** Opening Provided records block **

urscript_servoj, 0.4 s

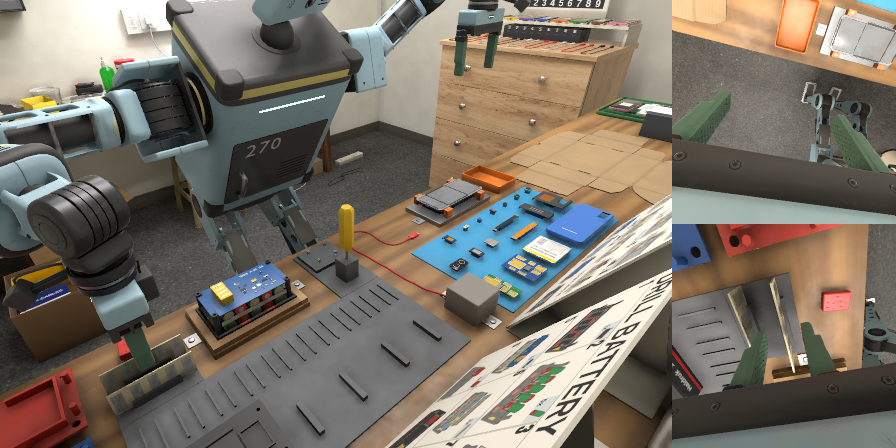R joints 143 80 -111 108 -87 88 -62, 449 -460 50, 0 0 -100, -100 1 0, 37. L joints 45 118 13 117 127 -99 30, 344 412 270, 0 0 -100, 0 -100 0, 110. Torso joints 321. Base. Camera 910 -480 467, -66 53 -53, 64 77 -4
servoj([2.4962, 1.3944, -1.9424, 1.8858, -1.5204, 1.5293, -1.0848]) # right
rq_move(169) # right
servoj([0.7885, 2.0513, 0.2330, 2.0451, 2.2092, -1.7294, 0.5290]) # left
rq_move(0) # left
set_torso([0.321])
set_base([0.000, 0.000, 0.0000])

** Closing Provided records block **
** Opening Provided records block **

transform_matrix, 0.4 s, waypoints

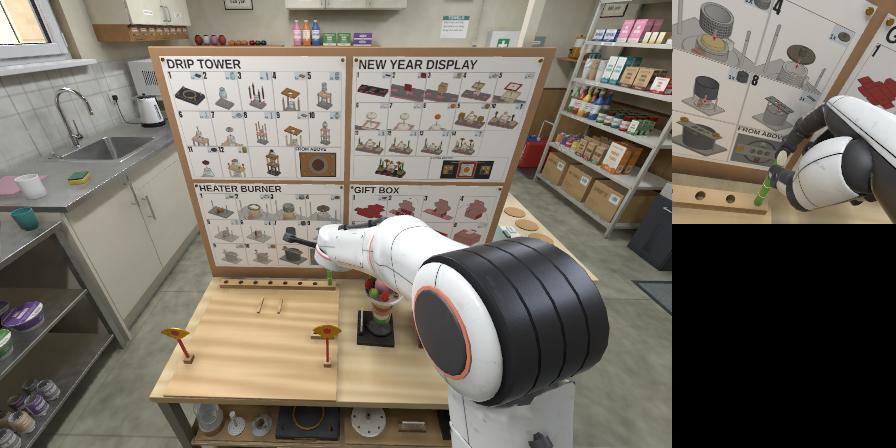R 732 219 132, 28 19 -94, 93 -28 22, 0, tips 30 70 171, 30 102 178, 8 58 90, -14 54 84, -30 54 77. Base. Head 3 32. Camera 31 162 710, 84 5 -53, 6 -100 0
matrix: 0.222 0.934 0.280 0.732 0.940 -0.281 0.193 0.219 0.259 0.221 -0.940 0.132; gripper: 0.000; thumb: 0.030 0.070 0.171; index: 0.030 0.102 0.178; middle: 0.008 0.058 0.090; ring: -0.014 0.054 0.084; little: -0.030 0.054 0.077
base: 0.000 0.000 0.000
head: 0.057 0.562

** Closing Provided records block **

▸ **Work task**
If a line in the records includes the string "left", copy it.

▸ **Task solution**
servoj([0.7885, 2.0513, 0.2330, 2.0451, 2.2092, -1.7294, 0.5290]) # left
rq_move(0) # left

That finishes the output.